少なくとも自分自身がおもしろいと思える内容でなければ、発信すること
にあまり意味がないのではないか、と感じるようになりました。
同時に、おもしろいと思ったテーマを自分が納得できる内容にまとめるの
には、それなりに時間がかかってしまうのも事実です。
そんなわけで、配信ペースが鈍っております。
週2回配信のペースを守る旨を以前お知らせしたかと思いますが、これも
改めまして、週1(できたら週1〜2)回のペースにさせていただきたい
と思います。
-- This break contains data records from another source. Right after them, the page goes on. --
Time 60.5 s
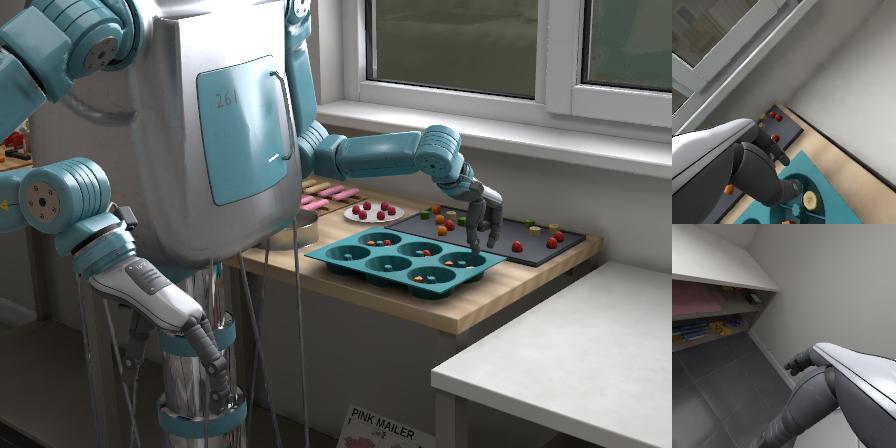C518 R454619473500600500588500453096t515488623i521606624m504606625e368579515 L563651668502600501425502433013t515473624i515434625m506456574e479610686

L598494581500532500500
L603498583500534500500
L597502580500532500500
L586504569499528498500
ご理解・ご了承のほど、よろしくお願いいたします。
今、「このテーマなら取り上げてみたい」というものが2つほどあります。
内容も自信のあるもの(といっても、ようするに単に発行者の自己満足度
が高い、ということですが・・・)をお送りしていけるかと思いますし、
そういうメールマガジンでありたいと思います。
※そういう意味では、あと1回残っている人物歴史篇の「新渡戸稲造」は、
とても自信作などとよべるものではありません(笑)。
もし「これはおもしろいよ」「よく知らないけどこのことについて興味が
ある」といった日本史や古典に関するテーマがありましたら、お気軽にメ
ールでお知らせください。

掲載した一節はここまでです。